Auf dem rechten Relief sieht man Nepomuk vor dem König. Jener fordert ihn vom Thron herab mit geöffnetem Mund und ausgestrecktem Arm zum Reden auf, doch er legt den Finger auf den Mund, während er das Birett zum Zeichen des Respekts in der Hand hält.
Auf dem vorderen Relief schließlich sieht man, wie Nepomuk von Soldaten von einer Brücke gestürzt wird. Kopfüber stürzt er, sein Birett liegt bereits im Wasser. Man sieht die Bewegung des Hineinwerfens, man sieht den Mord eingefroren im Moment seines Geschehens. Statt im Wasser zu landen, steht Johannes von Nepomuk zum Heiligen geworden riesenhaft oben auf dem Sockel.

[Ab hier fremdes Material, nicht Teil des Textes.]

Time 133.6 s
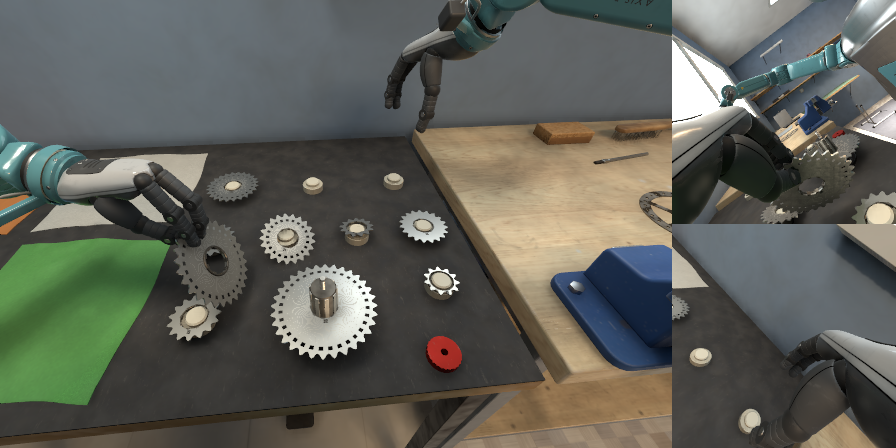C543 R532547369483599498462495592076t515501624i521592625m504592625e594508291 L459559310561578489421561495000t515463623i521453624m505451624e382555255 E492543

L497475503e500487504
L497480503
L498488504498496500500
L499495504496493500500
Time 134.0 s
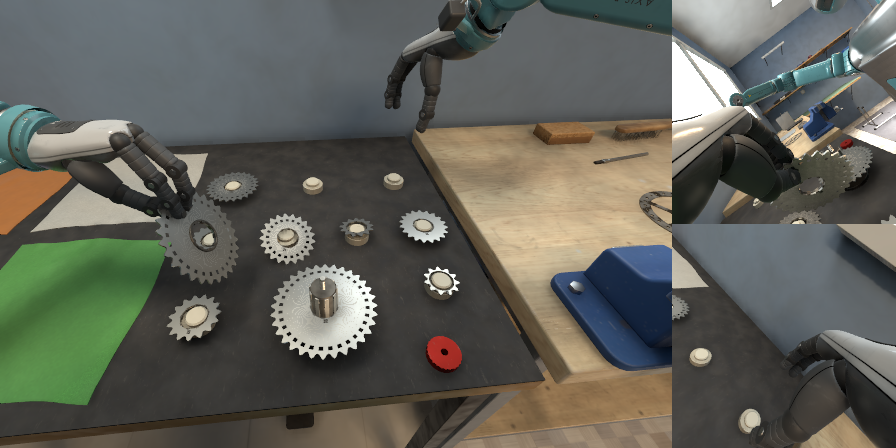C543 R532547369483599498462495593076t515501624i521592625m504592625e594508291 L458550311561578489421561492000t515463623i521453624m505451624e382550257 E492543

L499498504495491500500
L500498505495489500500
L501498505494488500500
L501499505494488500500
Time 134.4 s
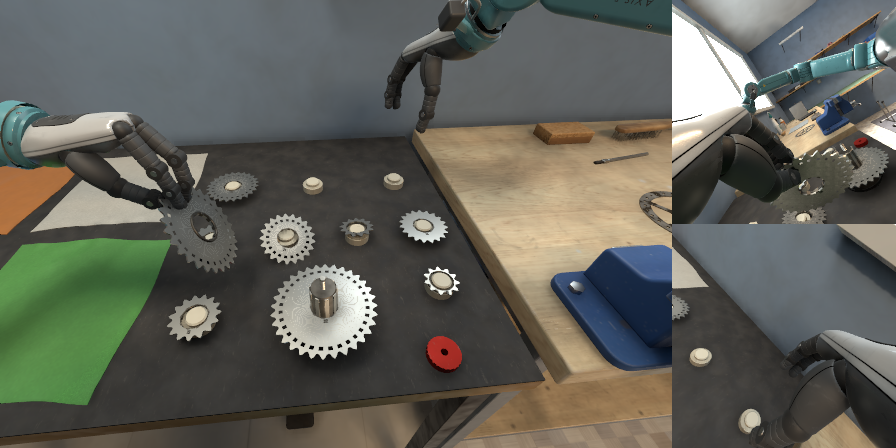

Während ringsum alles so überladen ist, sind die Reliefs ganz auf das Nötigste reduziert. Alles was da ist, muß da sein. Den Figuren und wenigen Kulissen bleibt viel Platz auf der Relieffläche. Die Geschichte, die sich im frühen 15. Jahrhundert zugetragen haben soll, scheint dabei in der Gegenwart des Jahres 1731 zu spielen. Von der Kleidung über die Einrichtung bis zur Architektur ist fast alles in den Reliefs barock. Einzig die Rüstungen der Soldaten sind aus der früheren Zeit. Auch die Brücke könnte tatsächlich die gotische Prager Karlsbrücke, von der Nepomuk gestürzt wurde, sein, aber der Brückenbau hatte in der Zwischenzeit ohnedies keine großen Fortschritte gemacht.

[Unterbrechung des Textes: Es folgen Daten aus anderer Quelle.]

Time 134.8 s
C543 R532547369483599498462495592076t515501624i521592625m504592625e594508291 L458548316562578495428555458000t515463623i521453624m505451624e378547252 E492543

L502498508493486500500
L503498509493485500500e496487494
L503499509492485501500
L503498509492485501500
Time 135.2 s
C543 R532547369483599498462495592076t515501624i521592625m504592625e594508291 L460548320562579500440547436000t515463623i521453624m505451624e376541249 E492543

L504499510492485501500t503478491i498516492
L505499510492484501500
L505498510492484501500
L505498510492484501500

Geradezu zärtlich sind die in den Reliefs gezeigten Architekturen. Die Kapelle hat unten einen niedrigen Sockel aus Steinblöcken und eine erst halbrund, dann vorhangartig abgeschlossene Tür, darüber korinthische Pilaster an den Ecken, schmale rundbögige Fenster und ein niedrig gewölbtes Dach, aus dem in der Mitte ein kleiner Turm ragt. Auch der Beichstuhl ist eher ein Bauwerk als ein Möbelstück. Die vier Stützen, die die niedrige runde Kuppel tragen, sind einzige Voluten, die sich in einer langgezogenen S-Form hinaufschwingen. Die Zierlichkeit dieser imaginierten barocken Gebäude ist auch ein Gegengewicht sowohl zur barocken Monumentalität des umgebenden Kunstwerks als auch zur gotischen Monumentalität der nahen Kirchen.
Wir können wohl froh sein, daß Johannes von Nepomuk zwar nie verriet, was die Königin ihm gesagt hatte, aber von seiner Verschwiegenheit so gerne und ausführlich erzählte. Wenn wie hier in Wrocław zwischen unzähligen Ausschmückungen ein einfacher und gar nicht uninteressanter Kern leibt, ist es besonders schön. Und wie mit diesem Johannes von Nepomuk ist es mit der barocken Kunst insgesamt.